Srinivasan compared the idea to a highway that might have different lanes for express drivers, certain local exits or carpoolers. All the lanes move faster because people aren’t switching between them, and specific moments when traffic bottlenecks occur are more easily managed.
However, regardless of whether any CTO would say they’d happily use AWS or GCP if they could pay less for the same efficiency and risk levels, Aerospike itself is keenly aware it’s selling to ad tech companies.

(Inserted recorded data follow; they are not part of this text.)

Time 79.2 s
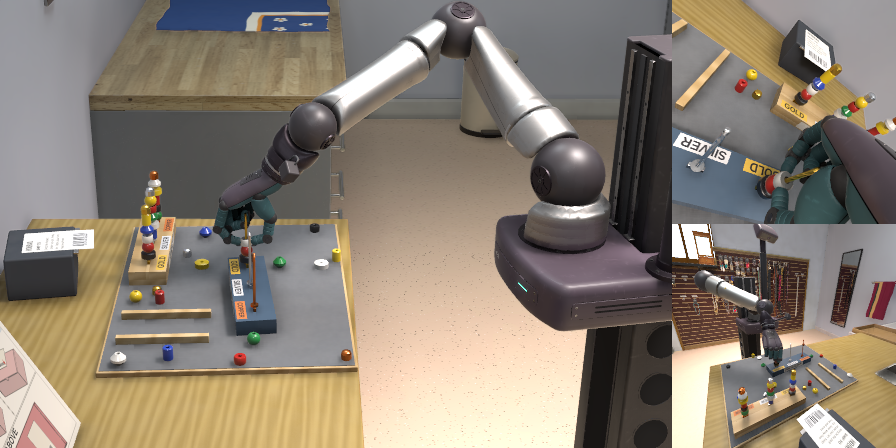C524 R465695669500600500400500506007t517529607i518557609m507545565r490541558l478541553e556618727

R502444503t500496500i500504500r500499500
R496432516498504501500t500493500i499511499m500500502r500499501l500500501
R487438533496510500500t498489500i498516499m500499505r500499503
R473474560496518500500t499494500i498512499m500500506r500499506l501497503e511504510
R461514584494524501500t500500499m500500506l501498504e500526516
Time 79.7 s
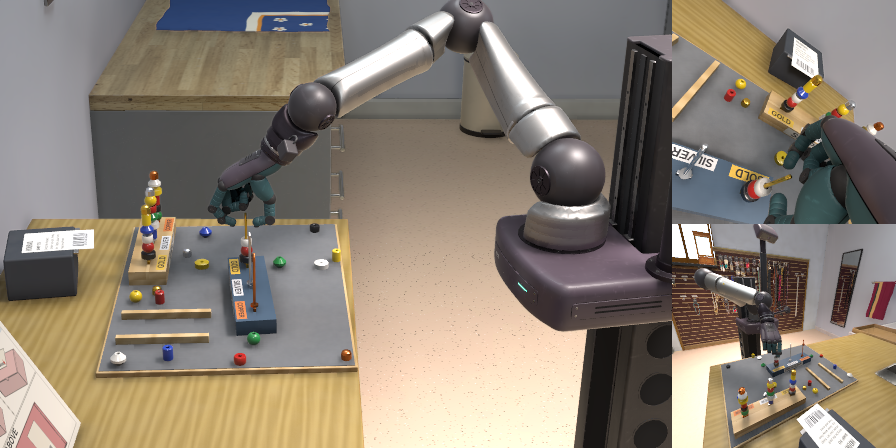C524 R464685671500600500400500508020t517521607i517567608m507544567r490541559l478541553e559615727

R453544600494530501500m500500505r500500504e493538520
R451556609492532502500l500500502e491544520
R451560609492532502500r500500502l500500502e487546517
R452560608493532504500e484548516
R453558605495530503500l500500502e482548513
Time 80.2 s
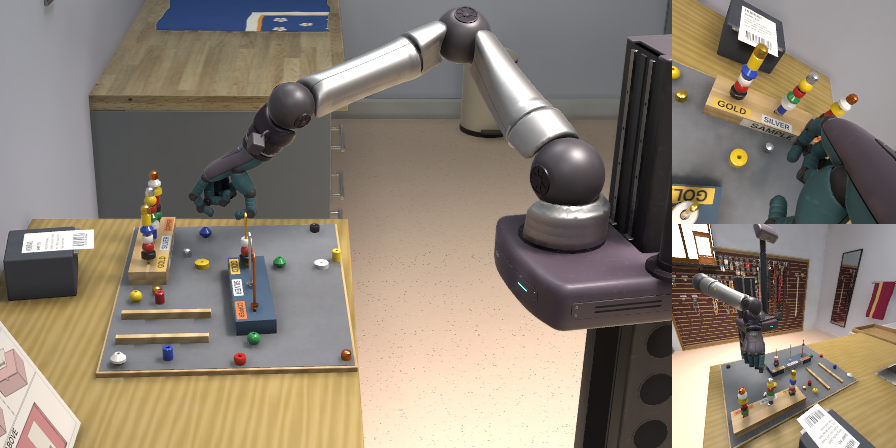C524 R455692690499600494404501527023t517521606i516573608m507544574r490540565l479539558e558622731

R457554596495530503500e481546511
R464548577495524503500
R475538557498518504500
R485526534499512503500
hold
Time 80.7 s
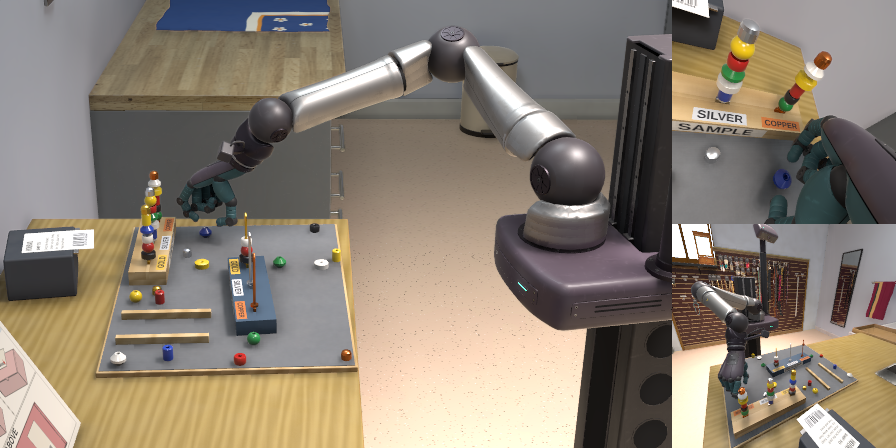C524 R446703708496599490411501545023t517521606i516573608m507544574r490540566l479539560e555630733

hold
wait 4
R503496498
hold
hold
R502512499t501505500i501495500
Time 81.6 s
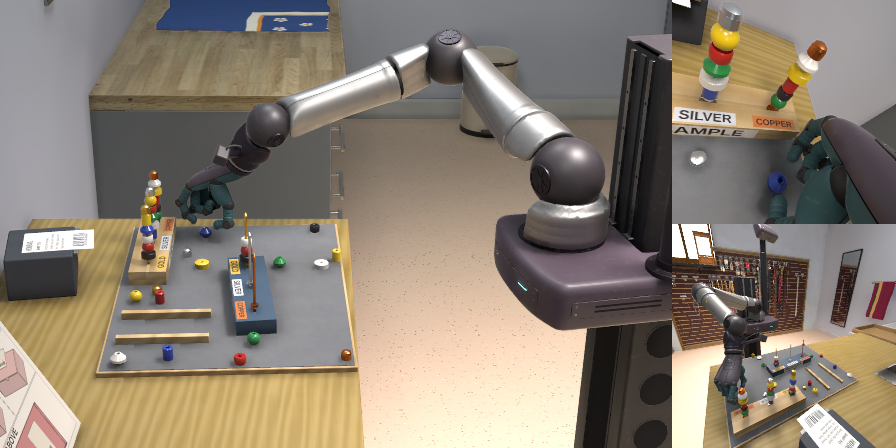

After all, “it’s not like Aerospike is the only one doing this,” Srinivasan said. “All the big companies have their own thing that they built.”
Except that Aerospike “is not interested in competing with any of our customers,” he added. Aerospike customers are, for the most part, tech companies trying their best to compete with Google and win.
“That’s the advantage to solve this by anybody else,” he said.